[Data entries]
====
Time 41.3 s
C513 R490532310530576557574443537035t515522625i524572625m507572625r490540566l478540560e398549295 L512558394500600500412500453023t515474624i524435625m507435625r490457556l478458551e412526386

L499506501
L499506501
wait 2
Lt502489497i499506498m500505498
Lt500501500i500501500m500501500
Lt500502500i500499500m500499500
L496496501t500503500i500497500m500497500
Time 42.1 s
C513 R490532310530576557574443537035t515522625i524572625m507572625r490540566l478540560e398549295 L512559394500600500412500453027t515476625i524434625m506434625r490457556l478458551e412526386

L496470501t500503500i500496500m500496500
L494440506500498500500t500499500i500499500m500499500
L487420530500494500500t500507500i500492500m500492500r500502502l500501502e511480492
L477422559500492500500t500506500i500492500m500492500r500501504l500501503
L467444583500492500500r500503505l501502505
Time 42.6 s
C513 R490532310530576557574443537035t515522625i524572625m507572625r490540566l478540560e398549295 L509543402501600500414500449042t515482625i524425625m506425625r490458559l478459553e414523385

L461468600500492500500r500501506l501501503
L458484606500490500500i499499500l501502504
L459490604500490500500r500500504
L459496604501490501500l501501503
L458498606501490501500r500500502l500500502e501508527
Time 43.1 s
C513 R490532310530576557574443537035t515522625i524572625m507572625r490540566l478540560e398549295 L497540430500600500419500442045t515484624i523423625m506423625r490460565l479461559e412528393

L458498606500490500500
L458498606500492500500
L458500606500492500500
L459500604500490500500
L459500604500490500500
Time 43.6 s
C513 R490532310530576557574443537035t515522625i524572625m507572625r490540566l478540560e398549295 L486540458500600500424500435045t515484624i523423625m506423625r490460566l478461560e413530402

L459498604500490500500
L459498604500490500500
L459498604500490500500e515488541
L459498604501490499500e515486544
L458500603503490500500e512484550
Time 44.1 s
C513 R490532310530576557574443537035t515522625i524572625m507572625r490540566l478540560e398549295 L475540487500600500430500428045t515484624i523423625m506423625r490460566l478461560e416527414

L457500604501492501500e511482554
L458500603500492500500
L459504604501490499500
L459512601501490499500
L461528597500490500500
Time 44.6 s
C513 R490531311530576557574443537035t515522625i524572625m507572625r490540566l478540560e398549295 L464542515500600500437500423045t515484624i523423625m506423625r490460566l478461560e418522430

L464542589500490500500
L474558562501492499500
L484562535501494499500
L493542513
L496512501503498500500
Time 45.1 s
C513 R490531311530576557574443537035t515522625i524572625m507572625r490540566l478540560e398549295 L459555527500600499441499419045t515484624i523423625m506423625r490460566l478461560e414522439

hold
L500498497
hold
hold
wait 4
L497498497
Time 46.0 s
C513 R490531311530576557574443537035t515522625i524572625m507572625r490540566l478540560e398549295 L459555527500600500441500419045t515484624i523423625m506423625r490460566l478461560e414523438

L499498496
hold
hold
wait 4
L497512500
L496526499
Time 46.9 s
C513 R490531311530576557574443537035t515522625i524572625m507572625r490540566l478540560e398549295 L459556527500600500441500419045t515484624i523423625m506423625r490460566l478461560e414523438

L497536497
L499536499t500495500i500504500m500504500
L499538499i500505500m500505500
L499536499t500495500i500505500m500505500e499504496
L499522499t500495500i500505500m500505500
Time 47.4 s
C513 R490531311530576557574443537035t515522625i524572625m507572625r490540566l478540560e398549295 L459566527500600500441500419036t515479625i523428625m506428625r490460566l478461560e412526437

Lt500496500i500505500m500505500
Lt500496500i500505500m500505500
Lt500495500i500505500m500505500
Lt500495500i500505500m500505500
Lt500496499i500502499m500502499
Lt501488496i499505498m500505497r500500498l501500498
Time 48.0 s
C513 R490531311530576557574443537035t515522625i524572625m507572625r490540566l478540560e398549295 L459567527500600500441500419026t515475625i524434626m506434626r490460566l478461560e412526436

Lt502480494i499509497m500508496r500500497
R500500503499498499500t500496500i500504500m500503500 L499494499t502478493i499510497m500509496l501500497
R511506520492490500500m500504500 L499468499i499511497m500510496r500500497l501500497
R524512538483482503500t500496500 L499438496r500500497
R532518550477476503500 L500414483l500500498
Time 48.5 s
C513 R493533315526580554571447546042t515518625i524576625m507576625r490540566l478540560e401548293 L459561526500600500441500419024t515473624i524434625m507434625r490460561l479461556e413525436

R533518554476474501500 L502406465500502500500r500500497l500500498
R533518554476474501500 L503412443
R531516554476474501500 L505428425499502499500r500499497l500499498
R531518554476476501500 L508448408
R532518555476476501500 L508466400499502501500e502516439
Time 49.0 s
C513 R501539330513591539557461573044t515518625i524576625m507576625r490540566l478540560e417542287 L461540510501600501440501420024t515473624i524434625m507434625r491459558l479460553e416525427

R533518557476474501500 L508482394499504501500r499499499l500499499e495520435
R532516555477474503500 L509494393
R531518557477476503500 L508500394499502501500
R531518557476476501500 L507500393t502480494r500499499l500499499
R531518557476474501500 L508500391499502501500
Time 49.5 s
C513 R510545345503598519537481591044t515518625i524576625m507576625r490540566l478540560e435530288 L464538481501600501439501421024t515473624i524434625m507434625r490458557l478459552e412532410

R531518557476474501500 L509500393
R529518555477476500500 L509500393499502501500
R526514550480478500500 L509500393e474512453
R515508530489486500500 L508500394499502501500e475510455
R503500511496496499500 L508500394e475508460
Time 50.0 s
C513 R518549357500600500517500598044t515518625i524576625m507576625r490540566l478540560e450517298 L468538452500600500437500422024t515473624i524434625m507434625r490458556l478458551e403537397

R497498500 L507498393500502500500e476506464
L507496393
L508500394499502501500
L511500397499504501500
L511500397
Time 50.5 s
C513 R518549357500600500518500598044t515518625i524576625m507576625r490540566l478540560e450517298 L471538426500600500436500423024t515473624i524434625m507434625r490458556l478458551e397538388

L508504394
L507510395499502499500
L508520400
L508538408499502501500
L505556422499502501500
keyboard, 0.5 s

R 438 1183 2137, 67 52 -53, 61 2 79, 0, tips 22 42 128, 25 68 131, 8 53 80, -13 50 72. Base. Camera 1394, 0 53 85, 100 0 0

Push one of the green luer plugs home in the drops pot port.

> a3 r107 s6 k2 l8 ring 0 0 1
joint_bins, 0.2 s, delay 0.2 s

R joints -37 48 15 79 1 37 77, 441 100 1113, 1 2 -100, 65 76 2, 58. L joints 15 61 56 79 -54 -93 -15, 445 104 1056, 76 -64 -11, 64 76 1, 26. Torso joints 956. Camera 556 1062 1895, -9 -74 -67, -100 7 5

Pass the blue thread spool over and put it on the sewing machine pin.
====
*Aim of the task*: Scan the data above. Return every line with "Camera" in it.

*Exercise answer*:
R 438 1183 2137, 67 52 -53, 61 2 79, 0, tips 22 42 128, 25 68 131, 8 53 80, -13 50 72. Base. Camera 1394, 0 53 85, 100 0 0
R joints -37 48 15 79 1 37 77, 441 100 1113, 1 2 -100, 65 76 2, 58. L joints 15 61 56 79 -54 -93 -15, 445 104 1056, 76 -64 -11, 64 76 1, 26. Torso joints 956. Camera 556 1062 1895, -9 -74 -67, -100 7 5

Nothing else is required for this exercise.